Maybe Jeremy should try Bigarade Concentrèe.
It looks like this is Frederic Malle? If so – I’ve added it to my list to try. Sounds like it could potentially be a bit bitter for me, but you never know.
BTW, Jeremy, I haven’t actually tried it, but Luca Turin describes Eau de Cartier in a way that makes it sound very appealing and worth trying.
I can’t thank everyone who has commented enough for their thoughtful suggestions and wonderful insight. Do you know I now have a list of FORTY-FIVE fantastic fragrances to sample? I’m completely over the moon. Right now I have about 10 bottles to my name. All I can say is that this is going to be a beautifully fragrant spring and summer and I have the amazing NST community to thank you that! 🙂
Thanks again & I will send an update out after I’ve made progress on the list to let you know how it went.
Ooohhh wait. One more! Hermes Eau de Pamplemousse Rose. Robin gave it a very nice review if you want to look it up. It’s very bright, citrusy, and green (rhubarb! You don’t see that everywhere.) Don’t be discouraged by the rose. It’s just enough to give it a little extra edge and isn’t too floral. The sparkle doesn’t last as long as Jo Malone grapefruit, but it’s definitely a more full fragrance.
Good luck shopping.
Hey Lucy! This one I do have, and it’s one of my favorites. I stuck to Hermes pretty exclusively when I first started my frag journey 🙂 I don’t actually get much rose, like you say, and it does have that little extra edge. But it disappears on me pretty quickly 🙁 I suppose that’s the nature of the beast though on these things?

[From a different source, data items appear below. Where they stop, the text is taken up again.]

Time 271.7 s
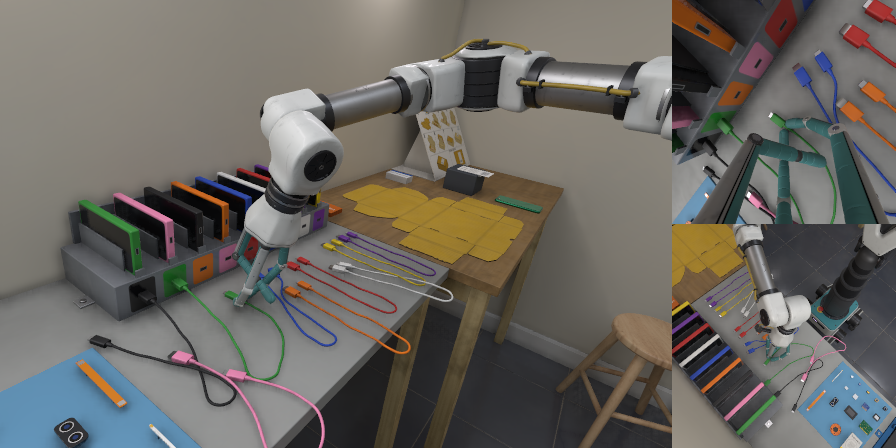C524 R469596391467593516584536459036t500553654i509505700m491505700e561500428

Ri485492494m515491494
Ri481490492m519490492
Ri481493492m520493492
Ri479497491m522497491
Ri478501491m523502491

Ha, good to know my suggestions are on the right track. The opening doesn’t last as long as I’d like either…if only citrus could be a basenote.
Not only does JM Grapefruit have a longer opening and staying power, but can be reapplied more often without offending those around you. Even if you don’t like any other JMs or the layering system, you may want to use it as a booster for the Hermes or any others that are short-lived.

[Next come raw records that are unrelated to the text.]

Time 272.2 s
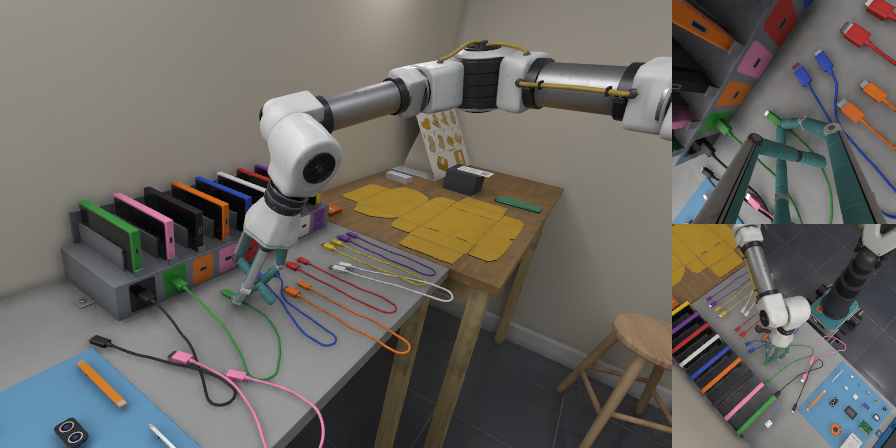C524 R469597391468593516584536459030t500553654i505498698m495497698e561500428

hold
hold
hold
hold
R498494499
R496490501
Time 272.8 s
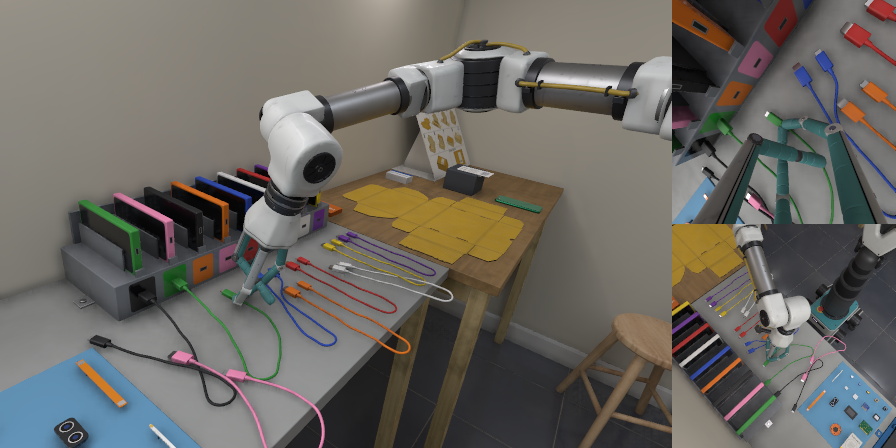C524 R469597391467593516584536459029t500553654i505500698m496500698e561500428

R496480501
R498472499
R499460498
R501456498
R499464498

I second the Malle Bigarade Concentrèe and Hermes Kelly Caleche (citrus and leather- perfect for you). I find that they both have good lasting power. I also suggest Tom Ford Neroli Portofino, which has great sillage and lasts FOREVER. There’s also Bulgari Green Tea Extreme.
Jeremy, Just a thought…have you tried Eau d’Italie Paestum Rose? It supposedly has patchouli, but I don’t smell it at all. On me (anyway) it is all about fresh rose and cedar- one of my go-to fragrances that always cheers me up.
Hi Jeremy,
many of my top favorites were mentioned:
Sparkle:
Bois de Violette
Cristalle
Outrageous
Fruit:
Osmanthe Yunnan
Lavender:
Pour un Homme also Brin de Reglisse or Kiki
Leather:
Cuir Pleine Fleur
Late thought: Funny! by Moschino. Citrus and red berries. Very carefree and cheerful.